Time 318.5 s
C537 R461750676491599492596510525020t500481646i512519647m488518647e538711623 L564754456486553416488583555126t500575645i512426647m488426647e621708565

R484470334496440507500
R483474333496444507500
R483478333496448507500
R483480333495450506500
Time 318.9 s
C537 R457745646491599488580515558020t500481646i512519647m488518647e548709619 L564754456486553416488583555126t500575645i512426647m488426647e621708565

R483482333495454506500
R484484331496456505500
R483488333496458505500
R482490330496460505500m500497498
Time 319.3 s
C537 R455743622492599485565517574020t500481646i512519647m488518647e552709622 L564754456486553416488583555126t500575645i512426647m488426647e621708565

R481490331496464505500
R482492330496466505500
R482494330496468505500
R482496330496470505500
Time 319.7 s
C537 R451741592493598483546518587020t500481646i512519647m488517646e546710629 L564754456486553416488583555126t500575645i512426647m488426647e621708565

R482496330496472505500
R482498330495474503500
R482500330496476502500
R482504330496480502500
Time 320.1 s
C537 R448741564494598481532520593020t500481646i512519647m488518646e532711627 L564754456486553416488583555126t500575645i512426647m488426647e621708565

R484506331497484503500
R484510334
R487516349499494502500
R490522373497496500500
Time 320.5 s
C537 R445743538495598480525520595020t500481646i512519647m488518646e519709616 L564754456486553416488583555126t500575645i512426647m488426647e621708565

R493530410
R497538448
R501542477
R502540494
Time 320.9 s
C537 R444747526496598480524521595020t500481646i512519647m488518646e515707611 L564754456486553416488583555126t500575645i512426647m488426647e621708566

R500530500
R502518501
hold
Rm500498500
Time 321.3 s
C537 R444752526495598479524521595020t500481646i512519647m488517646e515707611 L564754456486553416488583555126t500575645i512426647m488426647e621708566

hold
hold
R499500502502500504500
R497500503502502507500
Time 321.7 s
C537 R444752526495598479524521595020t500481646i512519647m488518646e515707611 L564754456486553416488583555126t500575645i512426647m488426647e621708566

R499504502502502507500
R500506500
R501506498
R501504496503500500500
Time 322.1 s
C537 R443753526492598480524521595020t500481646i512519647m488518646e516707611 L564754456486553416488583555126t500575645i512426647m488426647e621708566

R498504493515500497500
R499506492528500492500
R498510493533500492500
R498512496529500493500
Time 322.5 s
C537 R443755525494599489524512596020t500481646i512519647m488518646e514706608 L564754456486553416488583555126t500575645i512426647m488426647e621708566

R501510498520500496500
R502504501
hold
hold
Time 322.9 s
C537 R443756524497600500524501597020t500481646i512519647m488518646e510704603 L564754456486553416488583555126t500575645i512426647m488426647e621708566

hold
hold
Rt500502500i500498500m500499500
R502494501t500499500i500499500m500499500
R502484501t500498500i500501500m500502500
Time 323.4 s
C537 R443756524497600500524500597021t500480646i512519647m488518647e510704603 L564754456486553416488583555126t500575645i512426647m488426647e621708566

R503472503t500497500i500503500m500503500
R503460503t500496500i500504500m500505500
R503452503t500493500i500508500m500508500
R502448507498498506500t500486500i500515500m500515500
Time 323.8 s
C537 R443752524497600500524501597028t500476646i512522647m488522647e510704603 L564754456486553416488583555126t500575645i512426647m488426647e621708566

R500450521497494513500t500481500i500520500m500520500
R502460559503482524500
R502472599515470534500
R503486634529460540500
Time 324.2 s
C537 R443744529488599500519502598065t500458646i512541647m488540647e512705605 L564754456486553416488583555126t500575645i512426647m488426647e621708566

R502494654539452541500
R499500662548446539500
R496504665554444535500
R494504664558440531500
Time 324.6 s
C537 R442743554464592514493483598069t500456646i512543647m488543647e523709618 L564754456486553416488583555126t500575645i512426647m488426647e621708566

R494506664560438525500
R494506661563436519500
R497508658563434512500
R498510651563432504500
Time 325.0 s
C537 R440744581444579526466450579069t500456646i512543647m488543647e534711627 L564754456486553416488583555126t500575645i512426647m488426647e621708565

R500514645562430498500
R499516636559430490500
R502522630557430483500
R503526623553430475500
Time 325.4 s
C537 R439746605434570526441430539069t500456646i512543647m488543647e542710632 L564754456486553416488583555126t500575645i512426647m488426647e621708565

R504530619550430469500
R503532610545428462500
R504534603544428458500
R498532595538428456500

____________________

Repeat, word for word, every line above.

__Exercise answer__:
Time 318.5 s
C537 R461750676491599492596510525020t500481646i512519647m488518647e538711623 L564754456486553416488583555126t500575645i512426647m488426647e621708565

R484470334496440507500
R483474333496444507500
R483478333496448507500
R483480333495450506500
Time 318.9 s
C537 R457745646491599488580515558020t500481646i512519647m488518647e548709619 L564754456486553416488583555126t500575645i512426647m488426647e621708565

R483482333495454506500
R484484331496456505500
R483488333496458505500
R482490330496460505500m500497498
Time 319.3 s
C537 R455743622492599485565517574020t500481646i512519647m488518647e552709622 L564754456486553416488583555126t500575645i512426647m488426647e621708565

R481490331496464505500
R482492330496466505500
R482494330496468505500
R482496330496470505500
Time 319.7 s
C537 R451741592493598483546518587020t500481646i512519647m488517646e546710629 L564754456486553416488583555126t500575645i512426647m488426647e621708565

R482496330496472505500
R482498330495474503500
R482500330496476502500
R482504330496480502500
Time 320.1 s
C537 R448741564494598481532520593020t500481646i512519647m488518646e532711627 L564754456486553416488583555126t500575645i512426647m488426647e621708565

R484506331497484503500
R484510334
R487516349499494502500
R490522373497496500500
Time 320.5 s
C537 R445743538495598480525520595020t500481646i512519647m488518646e519709616 L564754456486553416488583555126t500575645i512426647m488426647e621708565

R493530410
R497538448
R501542477
R502540494
Time 320.9 s
C537 R444747526496598480524521595020t500481646i512519647m488518646e515707611 L564754456486553416488583555126t500575645i512426647m488426647e621708566

R500530500
R502518501
hold
Rm500498500
Time 321.3 s
C537 R444752526495598479524521595020t500481646i512519647m488517646e515707611 L564754456486553416488583555126t500575645i512426647m488426647e621708566

hold
hold
R499500502502500504500
R497500503502502507500
Time 321.7 s
C537 R444752526495598479524521595020t500481646i512519647m488518646e515707611 L564754456486553416488583555126t500575645i512426647m488426647e621708566

R499504502502502507500
R500506500
R501506498
R501504496503500500500
Time 322.1 s
C537 R443753526492598480524521595020t500481646i512519647m488518646e516707611 L564754456486553416488583555126t500575645i512426647m488426647e621708566

R498504493515500497500
R499506492528500492500
R498510493533500492500
R498512496529500493500
Time 322.5 s
C537 R443755525494599489524512596020t500481646i512519647m488518646e514706608 L564754456486553416488583555126t500575645i512426647m488426647e621708566

R501510498520500496500
R502504501
hold
hold
Time 322.9 s
C537 R443756524497600500524501597020t500481646i512519647m488518646e510704603 L564754456486553416488583555126t500575645i512426647m488426647e621708566

hold
hold
Rt500502500i500498500m500499500
R502494501t500499500i500499500m500499500
R502484501t500498500i500501500m500502500
Time 323.4 s
C537 R443756524497600500524500597021t500480646i512519647m488518647e510704603 L564754456486553416488583555126t500575645i512426647m488426647e621708566

R503472503t500497500i500503500m500503500
R503460503t500496500i500504500m500505500
R503452503t500493500i500508500m500508500
R502448507498498506500t500486500i500515500m500515500
Time 323.8 s
C537 R443752524497600500524501597028t500476646i512522647m488522647e510704603 L564754456486553416488583555126t500575645i512426647m488426647e621708566

R500450521497494513500t500481500i500520500m500520500
R502460559503482524500
R502472599515470534500
R503486634529460540500
Time 324.2 s
C537 R443744529488599500519502598065t500458646i512541647m488540647e512705605 L564754456486553416488583555126t500575645i512426647m488426647e621708566

R502494654539452541500
R499500662548446539500
R496504665554444535500
R494504664558440531500
Time 324.6 s
C537 R442743554464592514493483598069t500456646i512543647m488543647e523709618 L564754456486553416488583555126t500575645i512426647m488426647e621708566

R494506664560438525500
R494506661563436519500
R497508658563434512500
R498510651563432504500
Time 325.0 s
C537 R440744581444579526466450579069t500456646i512543647m488543647e534711627 L564754456486553416488583555126t500575645i512426647m488426647e621708565

R500514645562430498500
R499516636559430490500
R502522630557430483500
R503526623553430475500
Time 325.4 s
C537 R439746605434570526441430539069t500456646i512543647m488543647e542710632 L564754456486553416488583555126t500575645i512426647m488426647e621708565

R504530619550430469500
R503532610545428462500
R504534603544428458500
R498532595538428456500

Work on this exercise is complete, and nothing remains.